Mx. Laney Smith and Ms. Victoria Green


Ms. Anne Smith and Ms. Emily Till


Laney and Victoria

For an Engaged Guest

Technically according to etiquette, every adult guest should get their own invitation, especially if you know who your guest is going to bring, but I feel that for couples especially, it makes sense to just include them both on the same invitation. This can also help avoid any RSVP confusion. Typically you'd name your guest first with their "plus one" last, but if you know them both, you can just list them in alphabetical order or who you met first. Be sure to include the partner's name for any of your engaged guests and on a similar note: married and engaged guests always get to bring their parter, whether you know/like the partner or not.
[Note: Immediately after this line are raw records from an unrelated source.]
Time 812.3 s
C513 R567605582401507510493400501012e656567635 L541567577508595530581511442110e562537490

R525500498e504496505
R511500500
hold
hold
Ms. Amelia Brown and Mr. John Green

Your Return Address

*Officially* the USPS doesn't like return addresses on the back (flap) of the envelope, but can we all agree that it just looks sooo much better that way for wedding stationery? In order to prevent the machines from accidentally reading the return address as your mailing address, you want to make this doesn't look like it's supposed to be the mailing address. I prefer to keep the return address clean and simple by putting it in small print on a single line at the very top of the envelope flap. I also tend to leave out the names because it helps the post office realize that its a return address and let's be honest.. sometimes it can also be difficult to figure out what to put as the name for your return address. *do I put "Future Mr. and Mrs. Johnson" with my mom's address? I don't want people to think that's our new address but I also don't want to just put my name because we're gonna be married*

And while we're talking about return addresses, use an address that you'll have access to even after the wedding. First, if any of your invitations don't get delivered, you'll know because they'll show up at the return address with a yellow sticker on them. Second, you might have some guests or older family members send gifts or cards to the return address.
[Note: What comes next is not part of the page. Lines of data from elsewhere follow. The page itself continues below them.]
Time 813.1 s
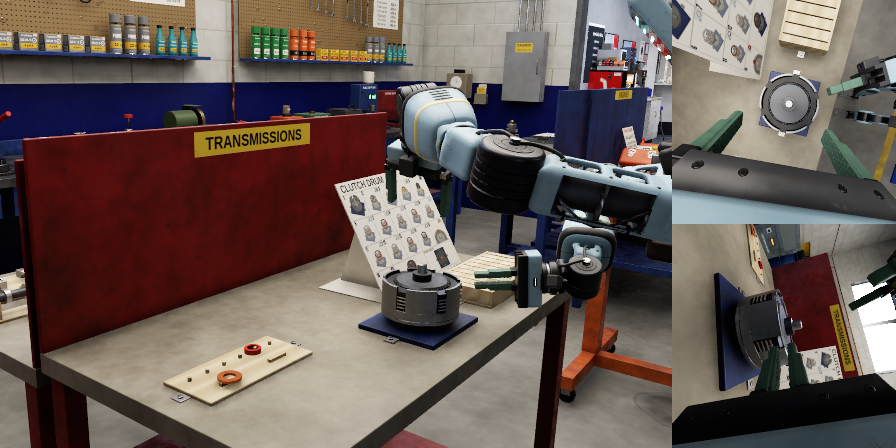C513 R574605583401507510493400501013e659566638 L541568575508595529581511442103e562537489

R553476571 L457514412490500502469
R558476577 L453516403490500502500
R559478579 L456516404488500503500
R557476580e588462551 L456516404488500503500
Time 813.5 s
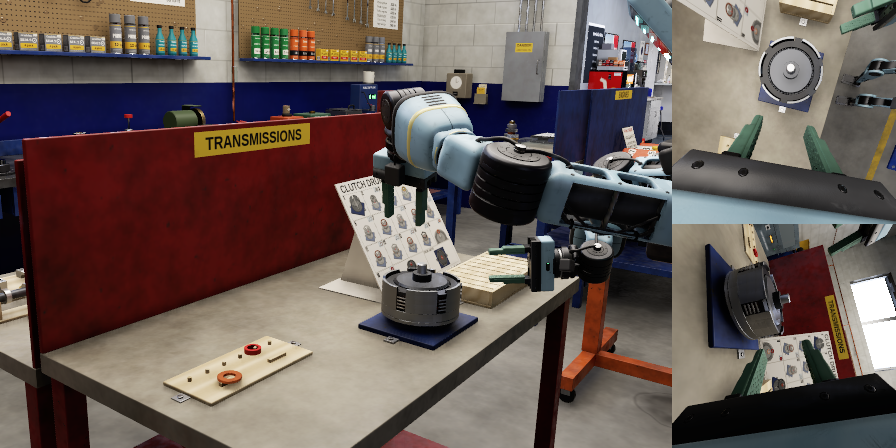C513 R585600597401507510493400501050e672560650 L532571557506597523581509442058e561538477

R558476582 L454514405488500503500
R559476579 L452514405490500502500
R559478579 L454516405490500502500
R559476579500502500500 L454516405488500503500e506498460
When Using Inner & Outer Envelopes

The inner envelopes are more casual and usually either omit the first names, or only use the first names. They also will include things like the children's names or "and guest". This is also where you would use more intimate titles like "Grandma" or "Aunt Jean & Uncle Cleve".

Nana & Papa


Mr. and Mrs. Stevenson


Anna & John


Mr. and Mrs. Green

Emily, James, and Janey


For Your RSVP Envelope

Your RSVP envelope theoretically should have the same address as your return address, BUT if you're having your mother, maid of honor, or wedding planner keep track of your RSVPs, make sure you use their address. This would be a fun place to put something like "The Bride & Groom" or "The Happy Couple" or "The Future Smith Family" etc. before the address.

If you're wanting to write all your addresses by hand, but don't want to rewrite your return/rsvp address a billion times, I have several address stamps available and I'd be happy to customize the fonts to match your invitation suite!
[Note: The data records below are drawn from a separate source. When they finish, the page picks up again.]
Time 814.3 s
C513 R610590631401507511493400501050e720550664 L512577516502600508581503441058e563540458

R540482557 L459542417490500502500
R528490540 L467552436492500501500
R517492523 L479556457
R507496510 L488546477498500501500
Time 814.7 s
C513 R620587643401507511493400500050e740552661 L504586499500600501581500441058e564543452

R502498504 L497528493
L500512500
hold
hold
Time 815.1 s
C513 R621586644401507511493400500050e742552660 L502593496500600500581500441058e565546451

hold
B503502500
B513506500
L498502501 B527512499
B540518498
Printed Envelope Addressing

If you don't want to have to address all your envelopes by hand or spend hours trying to shove envelopes or labels into a printer, you can hire a calligrapher or order printed envelopes! Click here to inquire about pricing for printed envelope addressing.

Hopefully this helped clear up any confusion around envelope addressing that you may have! I recommend getting started on your address list as soon as possible because it *always* takes longer than expected. The address list is often what causes delays with your stationery designer or calligrapher.

Much of the etiquette referenced in this blog post comes from Emily Post.